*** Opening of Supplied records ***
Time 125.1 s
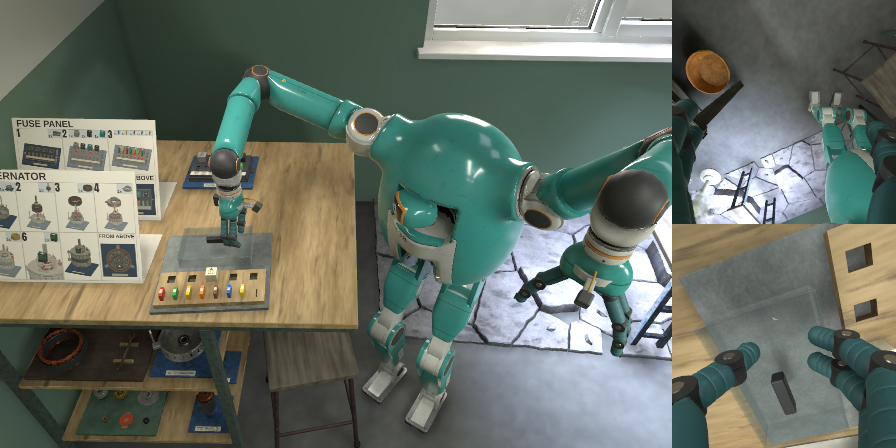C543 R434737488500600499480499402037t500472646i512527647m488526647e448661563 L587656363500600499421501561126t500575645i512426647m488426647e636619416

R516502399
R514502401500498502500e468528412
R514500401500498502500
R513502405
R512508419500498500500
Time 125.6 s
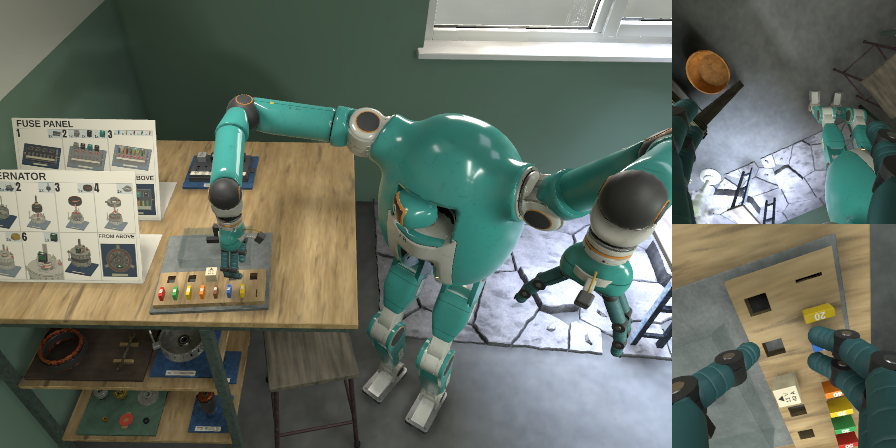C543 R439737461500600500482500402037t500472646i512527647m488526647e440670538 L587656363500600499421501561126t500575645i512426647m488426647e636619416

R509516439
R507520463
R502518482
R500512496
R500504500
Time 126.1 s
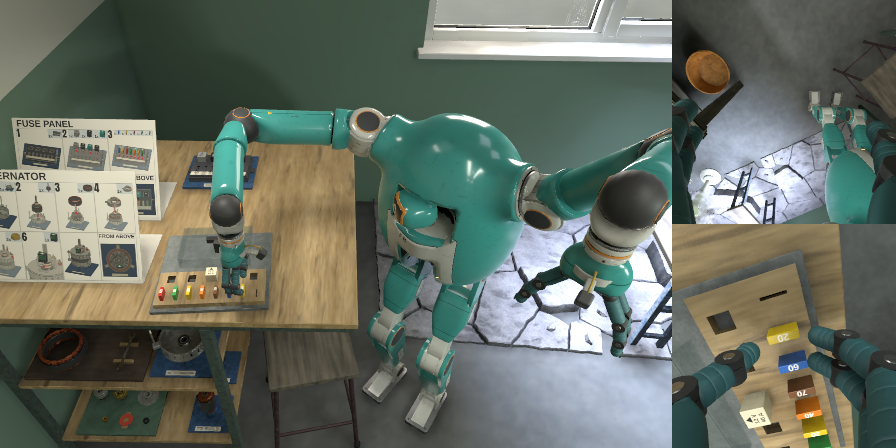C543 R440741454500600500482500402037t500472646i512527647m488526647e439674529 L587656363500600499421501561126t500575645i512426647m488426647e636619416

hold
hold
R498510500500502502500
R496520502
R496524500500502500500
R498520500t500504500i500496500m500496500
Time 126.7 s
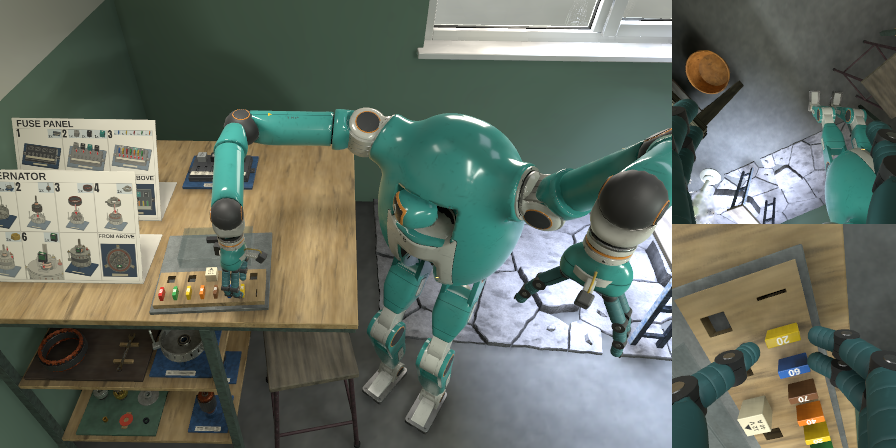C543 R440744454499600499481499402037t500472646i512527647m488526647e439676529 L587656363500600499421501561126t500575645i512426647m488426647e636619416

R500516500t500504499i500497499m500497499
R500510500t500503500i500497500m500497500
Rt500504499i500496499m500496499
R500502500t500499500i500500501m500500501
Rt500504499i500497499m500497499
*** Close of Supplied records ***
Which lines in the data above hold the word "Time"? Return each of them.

Time 125.1 s
Time 125.6 s
Time 126.1 s
Time 126.7 s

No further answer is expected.